On Thu, Aug 25, 2011 at 12:33:45PM -0400, m.roth@5-cent.us wrote:
> Anyone have any idea how soon RHEL and CentOS will be releasing the patch
> package?

Nobody can, of course, which is why I immediately went to the advisory
and implemented the workaround documented there:

http://mail-archives.apache.org/mod_mbox/httpd-announce/201108.mbox/browser

I implemented Option 1. Remember to make "headers.load" (or whatever is
necessary to load the headers_module) enabled.

Cheers,
--
Dave Ihnat
President, DMINET Consulting, Inc.
dihnat@dminet.com

--
redhat-list mailing list
unsubscribe mailto:redhat-list-request@redhat.com?subject=unsubscribe
https://www.redhat.com/mailman/listinfo/redhat-list
 
Old 08-25-2011, 04:49 PM
Colin Coles
 
Default Apache warns Web server admins of DoS attack tool

On Thursday 25 Aug 2011, m.roth@5-cent.us wrote:
> Anyone have any idea how soon RHEL and CentOS will be releasing the patch
> package?
>
> Excerpt:
> Computerworld - Developers of the Apache open-source project today
> warned users of the popular Web server software that a denial-of-service
> (DoS) tool is circulating that exploits a bug in the program.
>
> The tool, called "Apache Killer," showed up last Friday in a post to the
> "Full Disclosure" security mailing list.
>
> Today, the Apache project acknowledged the vulnerability that the attack
> tool exploits, and said it would release a fix for Apache 2.0 and 2.2 in
> the next 48 hours.
> --- end excerpt ---
>
> <http://www.computerworld.com/s/article/9219471/Apache_warns_Web_server_adm
> ins_of_DoS_attack_tool>

There are some work-around suggestions here:
http://lwn.net/Articles/456268/

_______________________________________________
CentOS mailing list
CentOS@centos.org
http://lists.centos.org/mailman/listinfo/centos
 
Old 08-25-2011, 06:14 PM
Paul Preston
 
Default Apache warns Web server admins of DoS attack tool

Hi Mark,

Denial of Service attacks are the easiest to perform.

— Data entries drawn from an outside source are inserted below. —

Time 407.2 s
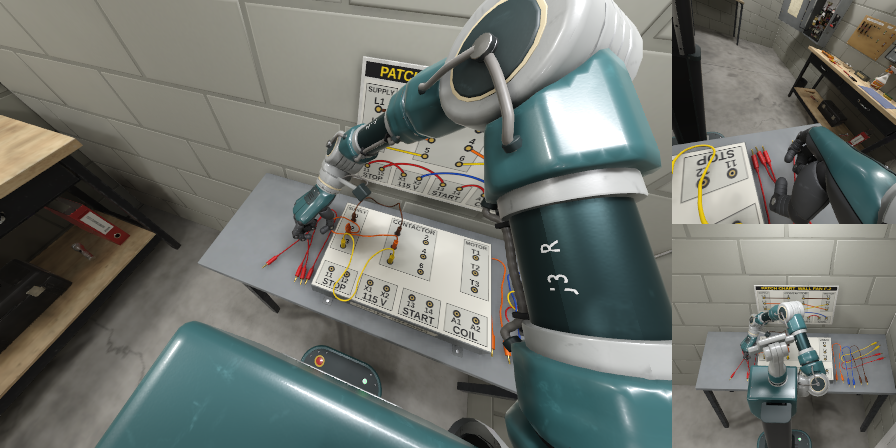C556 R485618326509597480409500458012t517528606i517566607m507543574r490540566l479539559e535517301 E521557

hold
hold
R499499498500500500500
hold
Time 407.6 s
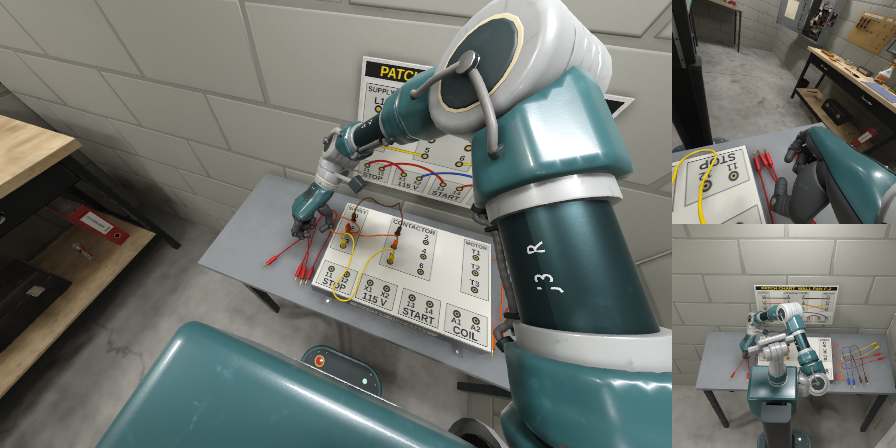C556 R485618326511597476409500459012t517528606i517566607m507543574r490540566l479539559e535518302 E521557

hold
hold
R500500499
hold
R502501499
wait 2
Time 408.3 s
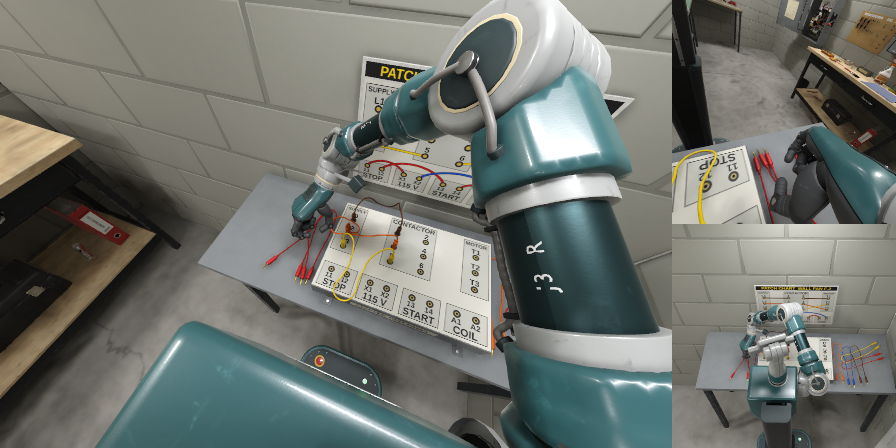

Simple script like to one below will kill most of the webservers (especially if they use keepalives). I would advise you to add mod_security module to apache.

While true; do wget <url> &;done

You can go even further by adding a parameter with a random string at the end of url...

Kind Regards,

--
Paul Preston
Proxar IT Ltd. Registered in England and Wales: 6744401- VAT: 942985479
Tubs Hill House, London Road, Sevenoaks, Kent, TN13 1BL
Tel: (+44) 0844 809 4335
Fax: (+44) 01732 459 423
Mob: (+44) 077 9509 3450
Web: www.proxar.co.uk
Email: paul.preston@proxar.co.uk

-----Original Message-----
From: redhat-list-bounces@redhat.com [mailto:redhat-list-bounces@redhat.com] On Behalf Of m.roth@5-cent.us
Sent: 25 August 2011 17:34
To: CentOS mailing list; redhat
Subject: Apache warns Web server admins of DoS attack tool

Anyone have any idea how soon RHEL and CentOS will be releasing the patch package?

Excerpt:
Computerworld - Developers of the Apache open-source project today warned users of the popular Web server software that a denial-of-service
(DoS) tool is circulating that exploits a bug in the program.

The tool, called "Apache Killer," showed up last Friday in a post to the "Full Disclosure" security mailing list.

Today, the Apache project acknowledged the vulnerability that the attack tool exploits, and said it would release a fix for Apache 2.0 and 2.2 in the next 48 hours.
--- end excerpt ---

<http://www.computerworld.com/s/article/9219471/Apache_warns_Web_server_admins_of_DoS_attack_tool>

mark

--
redhat-list mailing list
unsubscribe mailto:redhat-list-request@redhat.com?subject=unsubscribe
https://www.redhat.com/mailman/listinfo/redhat-list
Please note that we may monitor or record telephone calls, email traffic data and also the content of email for the purposes of security and staff training. This message (and any associated file or documentation) is intended only for the use of the individual or entity to whom it is addressed and may contain information that is confidential, subject to copyright or constitutes a trade secret. If you are not the intended recipient you are hereby notifiedthat any dissemination, copying or distribution of this message, or files and documentation associated with this message, is strictly prohibited. If you have received this message in error, please notify us immediately by replying to the message and deleting it from oyur computer. Any views or opinions presented are solely those of the authorand do not necessarily represent those of the company.

--
redhat-list mailing list
unsubscribe mailto:redhat-list-request@redhat.com?subject=unsubscribe
https://www.redhat.com/mailman/listinfo/redhat-list
 
Old 08-25-2011, 06:19 PM
Paul Preston
 
Default Apache warns Web server admins of DoS attack tool

Mark,

I have just had a look at the script and it's a simple tcp wrapper which opens multiple simultaneous connections...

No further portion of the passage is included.